One lady got a purse, and it started a few ladies next to me talking about Louis Vuitton and Kate Spade purses. I decided this was a good time to go and check out the food, which was mostly Filipino stuff. (Most of the staff here is Filipino.) And I enjoy their food, aside
from the desserts. I always see this purple dessert that looks like raw liver. I'm told by somebody there, "You'd love that purple stuff. It tastes like yams." I'll stick with the chocolate chip cookies.

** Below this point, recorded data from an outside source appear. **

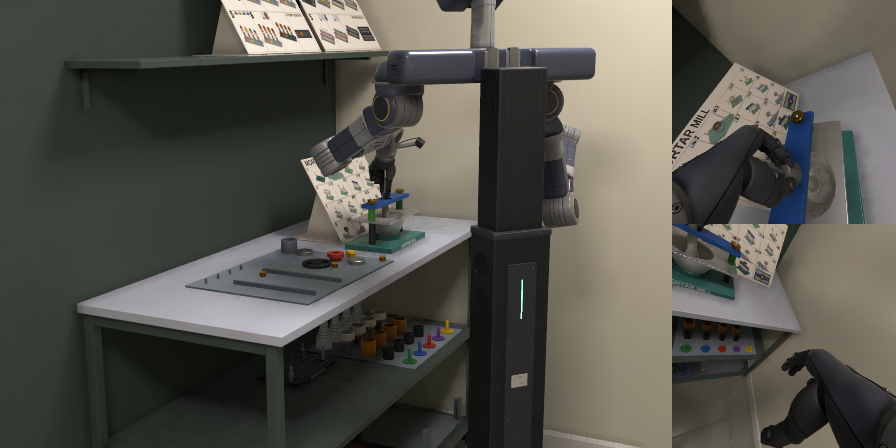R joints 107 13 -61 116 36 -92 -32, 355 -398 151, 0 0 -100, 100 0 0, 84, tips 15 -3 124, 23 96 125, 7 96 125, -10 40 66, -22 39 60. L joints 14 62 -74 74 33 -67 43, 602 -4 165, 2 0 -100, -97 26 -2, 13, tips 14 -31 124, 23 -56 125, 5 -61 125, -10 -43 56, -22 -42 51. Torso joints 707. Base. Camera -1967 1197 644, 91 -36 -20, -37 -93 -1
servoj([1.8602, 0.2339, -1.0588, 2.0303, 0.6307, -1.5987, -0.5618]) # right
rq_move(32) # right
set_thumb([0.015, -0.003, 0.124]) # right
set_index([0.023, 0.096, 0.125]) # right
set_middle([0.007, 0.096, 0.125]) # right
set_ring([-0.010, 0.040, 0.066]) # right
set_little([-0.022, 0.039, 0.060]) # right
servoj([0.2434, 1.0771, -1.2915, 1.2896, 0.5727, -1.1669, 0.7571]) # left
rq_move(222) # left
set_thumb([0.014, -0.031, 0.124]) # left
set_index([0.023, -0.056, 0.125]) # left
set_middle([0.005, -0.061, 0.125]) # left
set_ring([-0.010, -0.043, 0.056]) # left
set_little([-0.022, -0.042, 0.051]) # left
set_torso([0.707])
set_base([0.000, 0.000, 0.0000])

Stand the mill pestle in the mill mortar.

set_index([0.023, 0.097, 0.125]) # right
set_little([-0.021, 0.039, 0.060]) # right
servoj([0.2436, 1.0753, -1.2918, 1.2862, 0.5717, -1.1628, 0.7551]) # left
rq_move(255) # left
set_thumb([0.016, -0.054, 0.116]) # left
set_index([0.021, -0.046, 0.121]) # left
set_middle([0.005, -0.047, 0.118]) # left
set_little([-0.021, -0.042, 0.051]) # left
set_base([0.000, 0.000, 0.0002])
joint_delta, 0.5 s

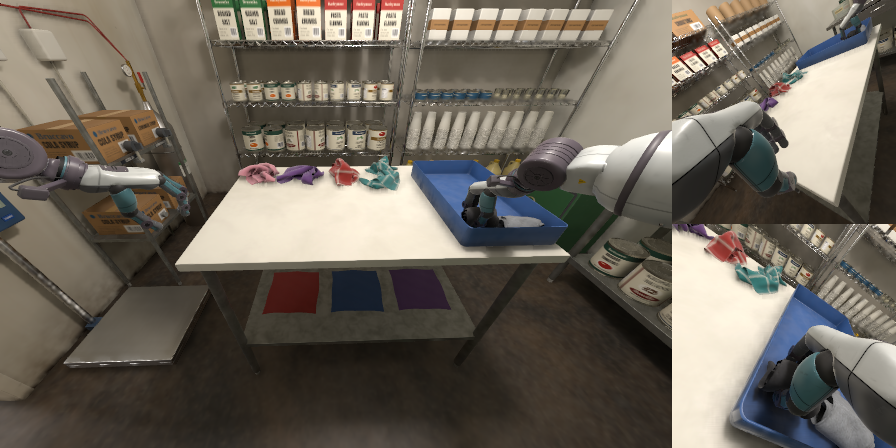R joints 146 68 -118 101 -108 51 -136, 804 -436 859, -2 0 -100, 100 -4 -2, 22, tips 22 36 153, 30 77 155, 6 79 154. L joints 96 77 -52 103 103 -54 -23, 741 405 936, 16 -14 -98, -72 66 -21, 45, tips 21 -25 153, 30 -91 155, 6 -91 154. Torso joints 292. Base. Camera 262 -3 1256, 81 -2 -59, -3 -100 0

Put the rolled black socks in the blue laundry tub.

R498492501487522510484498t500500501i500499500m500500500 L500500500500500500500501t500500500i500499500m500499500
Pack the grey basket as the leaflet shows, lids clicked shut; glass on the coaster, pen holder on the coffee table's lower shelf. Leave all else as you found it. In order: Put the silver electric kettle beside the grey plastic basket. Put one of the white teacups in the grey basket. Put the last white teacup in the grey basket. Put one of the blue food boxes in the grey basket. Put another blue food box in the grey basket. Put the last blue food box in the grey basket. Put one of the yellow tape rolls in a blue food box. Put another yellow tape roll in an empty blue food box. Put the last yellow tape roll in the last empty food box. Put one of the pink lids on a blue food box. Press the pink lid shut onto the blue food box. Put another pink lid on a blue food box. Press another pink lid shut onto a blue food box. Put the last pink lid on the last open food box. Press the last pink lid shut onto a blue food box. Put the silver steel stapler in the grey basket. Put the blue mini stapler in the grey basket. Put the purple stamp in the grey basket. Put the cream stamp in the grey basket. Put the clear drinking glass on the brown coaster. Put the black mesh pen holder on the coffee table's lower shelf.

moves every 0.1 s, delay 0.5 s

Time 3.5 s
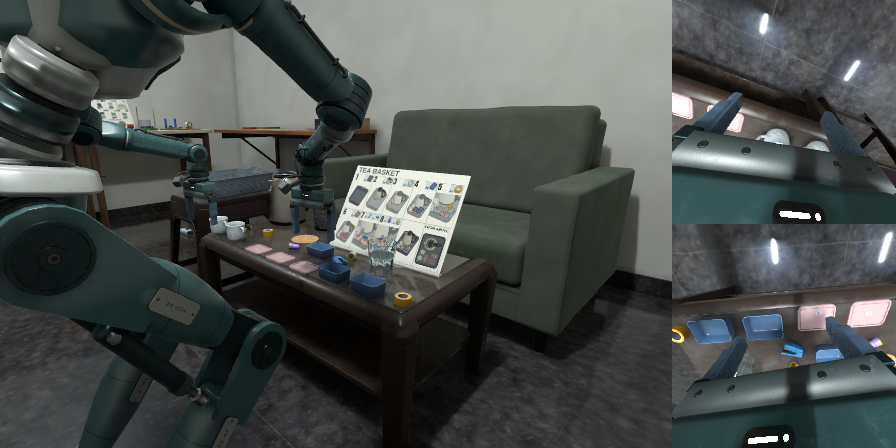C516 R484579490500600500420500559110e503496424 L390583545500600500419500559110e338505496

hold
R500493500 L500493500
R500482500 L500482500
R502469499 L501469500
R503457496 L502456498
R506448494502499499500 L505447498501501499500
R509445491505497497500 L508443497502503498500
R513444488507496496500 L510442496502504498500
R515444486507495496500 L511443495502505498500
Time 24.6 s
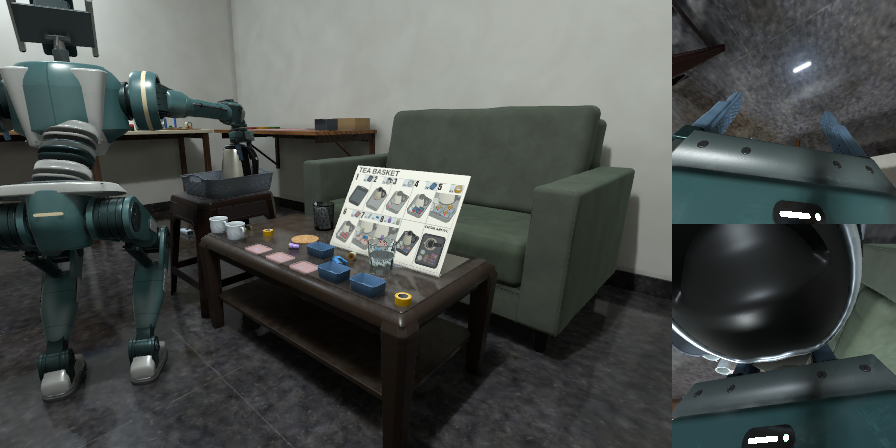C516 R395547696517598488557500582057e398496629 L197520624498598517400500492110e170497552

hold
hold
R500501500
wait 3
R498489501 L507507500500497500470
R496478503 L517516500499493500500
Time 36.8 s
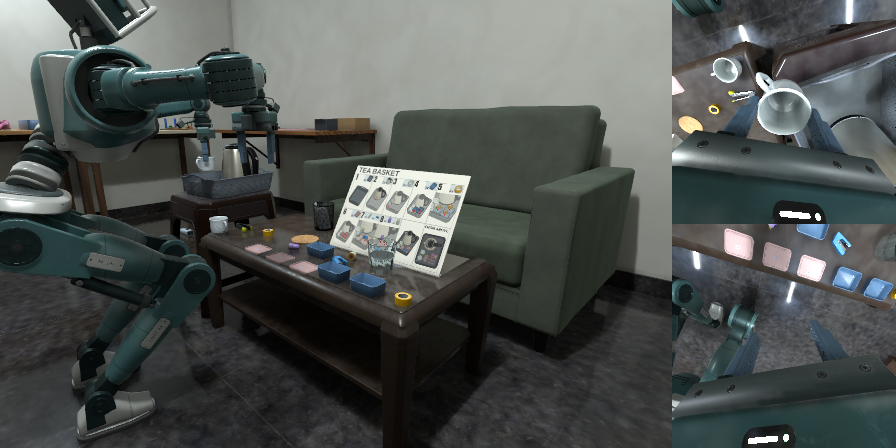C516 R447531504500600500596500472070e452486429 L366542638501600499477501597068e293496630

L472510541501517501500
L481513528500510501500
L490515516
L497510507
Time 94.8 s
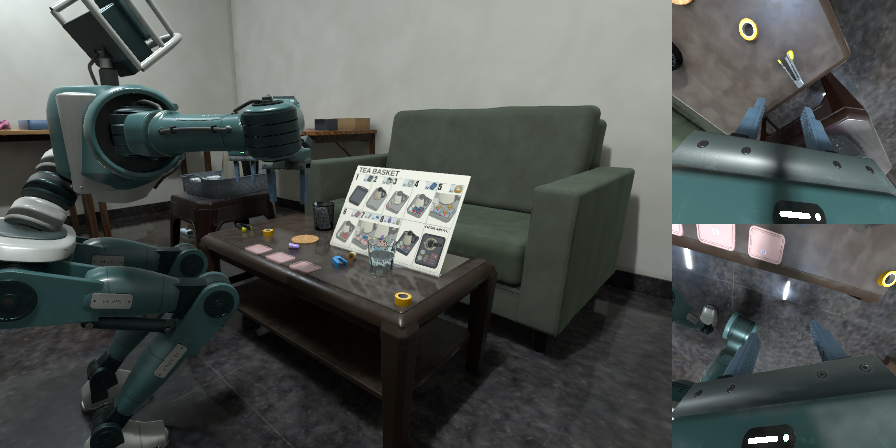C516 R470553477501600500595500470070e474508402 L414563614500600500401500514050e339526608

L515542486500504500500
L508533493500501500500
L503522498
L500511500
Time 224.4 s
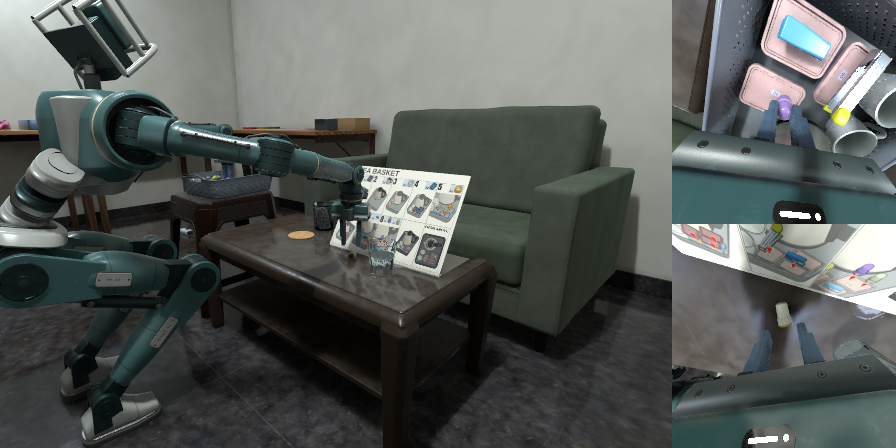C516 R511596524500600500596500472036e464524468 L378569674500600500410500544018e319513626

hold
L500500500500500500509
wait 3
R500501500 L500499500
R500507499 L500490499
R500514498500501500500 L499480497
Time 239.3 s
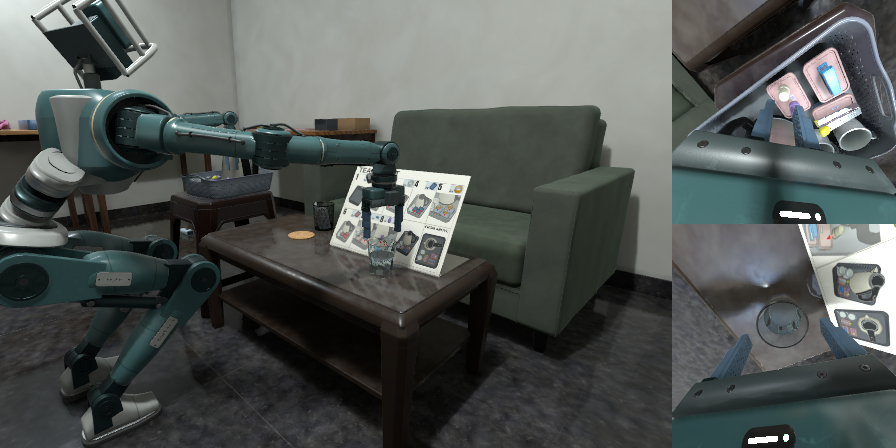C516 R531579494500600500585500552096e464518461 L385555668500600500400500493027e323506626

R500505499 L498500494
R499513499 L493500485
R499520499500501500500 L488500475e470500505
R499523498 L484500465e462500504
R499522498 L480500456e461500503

The boss of the company was talking to me about parties. He was at one recently with a DJ and said the cops showed up. Since tonight's party was in their offices in Scripps Ranch, there wasn't a fear of that happening. The music was playing out of a boom box, and not very loudly.
We ended up talking about noisy neighbors and barking dogs. He told me he had occasionally pulled out one of his guns when dogs ended up in his yard. It makes me wonder how he closes a deal in the real estate world.
J. Chivante, a realtor there, kept running back and forth into another room. I followed him and found out where all the alcohol was. But he was just being a good host, fixing drinks for people. There was a copy machine near the alcohol, and we joked about alcohol and office parties and what could end up being a disastrous combination with the copier. I was surprised when Chivante was exchanging recipes with somebody. This is a guy I've played basketball with a few times. It's funny to see somebody who's gotten close to fighting with others on the court talking about how to properly prepare a certain dish.
One lady was carrying a bag of food to the table and dropped it. There was something with strawberry that went all over the place. As she was cleaning up, somebody said, "This is all going to be in the Reader." I assured her it wouldn't be. Ah...sorry.